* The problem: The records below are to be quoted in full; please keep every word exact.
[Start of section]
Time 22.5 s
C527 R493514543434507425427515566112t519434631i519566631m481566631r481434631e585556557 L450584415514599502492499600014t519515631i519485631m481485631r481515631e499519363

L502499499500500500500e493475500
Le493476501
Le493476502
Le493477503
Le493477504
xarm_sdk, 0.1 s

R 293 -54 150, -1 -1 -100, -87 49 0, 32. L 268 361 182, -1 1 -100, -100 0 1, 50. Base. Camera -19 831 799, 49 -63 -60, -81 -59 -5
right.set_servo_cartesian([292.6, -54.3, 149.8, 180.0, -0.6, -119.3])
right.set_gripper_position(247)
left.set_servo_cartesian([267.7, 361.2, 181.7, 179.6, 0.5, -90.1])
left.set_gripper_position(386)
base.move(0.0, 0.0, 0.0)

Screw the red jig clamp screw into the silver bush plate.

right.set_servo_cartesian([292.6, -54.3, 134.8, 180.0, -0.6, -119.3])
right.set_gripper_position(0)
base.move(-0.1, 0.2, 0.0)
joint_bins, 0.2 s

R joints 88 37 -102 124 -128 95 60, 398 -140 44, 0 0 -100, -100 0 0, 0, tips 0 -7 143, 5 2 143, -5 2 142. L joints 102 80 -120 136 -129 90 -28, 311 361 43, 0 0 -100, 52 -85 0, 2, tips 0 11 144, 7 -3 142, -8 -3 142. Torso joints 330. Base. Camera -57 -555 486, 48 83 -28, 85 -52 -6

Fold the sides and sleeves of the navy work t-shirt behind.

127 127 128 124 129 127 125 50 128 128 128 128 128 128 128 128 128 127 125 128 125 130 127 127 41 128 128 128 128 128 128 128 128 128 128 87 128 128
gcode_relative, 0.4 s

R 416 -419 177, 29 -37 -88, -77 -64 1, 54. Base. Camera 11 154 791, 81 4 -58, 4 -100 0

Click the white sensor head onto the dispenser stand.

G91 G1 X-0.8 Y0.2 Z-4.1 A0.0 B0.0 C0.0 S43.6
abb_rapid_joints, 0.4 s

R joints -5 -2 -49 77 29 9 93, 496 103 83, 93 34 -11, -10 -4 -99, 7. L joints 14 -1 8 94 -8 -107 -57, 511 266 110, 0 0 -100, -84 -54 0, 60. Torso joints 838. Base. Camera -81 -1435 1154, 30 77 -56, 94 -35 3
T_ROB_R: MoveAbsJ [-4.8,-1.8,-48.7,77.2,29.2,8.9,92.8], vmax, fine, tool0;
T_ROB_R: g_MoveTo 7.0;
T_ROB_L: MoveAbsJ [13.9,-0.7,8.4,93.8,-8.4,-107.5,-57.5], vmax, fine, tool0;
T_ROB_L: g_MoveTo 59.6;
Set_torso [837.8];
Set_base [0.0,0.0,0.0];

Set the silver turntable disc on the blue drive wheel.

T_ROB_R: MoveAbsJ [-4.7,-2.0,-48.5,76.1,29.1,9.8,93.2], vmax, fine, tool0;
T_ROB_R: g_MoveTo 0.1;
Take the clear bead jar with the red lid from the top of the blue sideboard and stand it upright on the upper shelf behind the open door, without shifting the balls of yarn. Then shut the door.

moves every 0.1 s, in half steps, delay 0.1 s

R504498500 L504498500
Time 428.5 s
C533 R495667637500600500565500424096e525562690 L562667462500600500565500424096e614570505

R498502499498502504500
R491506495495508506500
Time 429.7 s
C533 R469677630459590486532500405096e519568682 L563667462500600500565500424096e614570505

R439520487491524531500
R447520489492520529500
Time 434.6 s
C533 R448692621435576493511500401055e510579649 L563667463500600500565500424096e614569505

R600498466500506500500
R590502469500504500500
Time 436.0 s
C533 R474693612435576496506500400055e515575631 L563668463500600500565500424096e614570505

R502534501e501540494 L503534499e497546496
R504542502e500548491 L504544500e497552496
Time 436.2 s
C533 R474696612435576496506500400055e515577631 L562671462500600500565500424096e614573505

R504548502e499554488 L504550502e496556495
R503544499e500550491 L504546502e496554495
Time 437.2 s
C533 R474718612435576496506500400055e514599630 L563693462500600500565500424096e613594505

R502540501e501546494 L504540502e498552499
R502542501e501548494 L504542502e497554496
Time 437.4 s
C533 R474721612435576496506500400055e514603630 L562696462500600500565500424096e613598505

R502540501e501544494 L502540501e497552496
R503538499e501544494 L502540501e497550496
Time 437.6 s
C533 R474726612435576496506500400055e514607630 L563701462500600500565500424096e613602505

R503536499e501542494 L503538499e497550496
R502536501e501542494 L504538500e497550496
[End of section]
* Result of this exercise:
Time 22.5 s
C527 R493514543434507425427515566112t519434631i519566631m481566631r481434631e585556557 L450584415514599502492499600014t519515631i519485631m481485631r481515631e499519363

L502499499500500500500e493475500
Le493476501
Le493476502
Le493477503
Le493477504
xarm_sdk, 0.1 s

R 293 -54 150, -1 -1 -100, -87 49 0, 32. L 268 361 182, -1 1 -100, -100 0 1, 50. Base. Camera -19 831 799, 49 -63 -60, -81 -59 -5
right.set_servo_cartesian([292.6, -54.3, 149.8, 180.0, -0.6, -119.3])
right.set_gripper_position(247)
left.set_servo_cartesian([267.7, 361.2, 181.7, 179.6, 0.5, -90.1])
left.set_gripper_position(386)
base.move(0.0, 0.0, 0.0)

Screw the red jig clamp screw into the silver bush plate.

right.set_servo_cartesian([292.6, -54.3, 134.8, 180.0, -0.6, -119.3])
right.set_gripper_position(0)
base.move(-0.1, 0.2, 0.0)
joint_bins, 0.2 s

R joints 88 37 -102 124 -128 95 60, 398 -140 44, 0 0 -100, -100 0 0, 0, tips 0 -7 143, 5 2 143, -5 2 142. L joints 102 80 -120 136 -129 90 -28, 311 361 43, 0 0 -100, 52 -85 0, 2, tips 0 11 144, 7 -3 142, -8 -3 142. Torso joints 330. Base. Camera -57 -555 486, 48 83 -28, 85 -52 -6

Fold the sides and sleeves of the navy work t-shirt behind.

127 127 128 124 129 127 125 50 128 128 128 128 128 128 128 128 128 127 125 128 125 130 127 127 41 128 128 128 128 128 128 128 128 128 128 87 128 128
gcode_relative, 0.4 s

R 416 -419 177, 29 -37 -88, -77 -64 1, 54. Base. Camera 11 154 791, 81 4 -58, 4 -100 0

Click the white sensor head onto the dispenser stand.

G91 G1 X-0.8 Y0.2 Z-4.1 A0.0 B0.0 C0.0 S43.6
abb_rapid_joints, 0.4 s

R joints -5 -2 -49 77 29 9 93, 496 103 83, 93 34 -11, -10 -4 -99, 7. L joints 14 -1 8 94 -8 -107 -57, 511 266 110, 0 0 -100, -84 -54 0, 60. Torso joints 838. Base. Camera -81 -1435 1154, 30 77 -56, 94 -35 3
T_ROB_R: MoveAbsJ [-4.8,-1.8,-48.7,77.2,29.2,8.9,92.8], vmax, fine, tool0;
T_ROB_R: g_MoveTo 7.0;
T_ROB_L: MoveAbsJ [13.9,-0.7,8.4,93.8,-8.4,-107.5,-57.5], vmax, fine, tool0;
T_ROB_L: g_MoveTo 59.6;
Set_torso [837.8];
Set_base [0.0,0.0,0.0];

Set the silver turntable disc on the blue drive wheel.

T_ROB_R: MoveAbsJ [-4.7,-2.0,-48.5,76.1,29.1,9.8,93.2], vmax, fine, tool0;
T_ROB_R: g_MoveTo 0.1;
Take the clear bead jar with the red lid from the top of the blue sideboard and stand it upright on the upper shelf behind the open door, without shifting the balls of yarn. Then shut the door.

moves every 0.1 s, in half steps, delay 0.1 s

R504498500 L504498500
Time 428.5 s
C533 R495667637500600500565500424096e525562690 L562667462500600500565500424096e614570505

R498502499498502504500
R491506495495508506500
Time 429.7 s
C533 R469677630459590486532500405096e519568682 L563667462500600500565500424096e614570505

R439520487491524531500
R447520489492520529500
Time 434.6 s
C533 R448692621435576493511500401055e510579649 L563667463500600500565500424096e614569505

R600498466500506500500
R590502469500504500500
Time 436.0 s
C533 R474693612435576496506500400055e515575631 L563668463500600500565500424096e614570505

R502534501e501540494 L503534499e497546496
R504542502e500548491 L504544500e497552496
Time 436.2 s
C533 R474696612435576496506500400055e515577631 L562671462500600500565500424096e614573505

R504548502e499554488 L504550502e496556495
R503544499e500550491 L504546502e496554495
Time 437.2 s
C533 R474718612435576496506500400055e514599630 L563693462500600500565500424096e613594505

R502540501e501546494 L504540502e498552499
R502542501e501548494 L504542502e497554496
Time 437.4 s
C533 R474721612435576496506500400055e514603630 L562696462500600500565500424096e613598505

R502540501e501544494 L502540501e497552496
R503538499e501544494 L502540501e497550496
Time 437.6 s
C533 R474726612435576496506500400055e514607630 L563701462500600500565500424096e613602505

R503536499e501542494 L503538499e497550496
R502536501e501542494 L504538500e497550496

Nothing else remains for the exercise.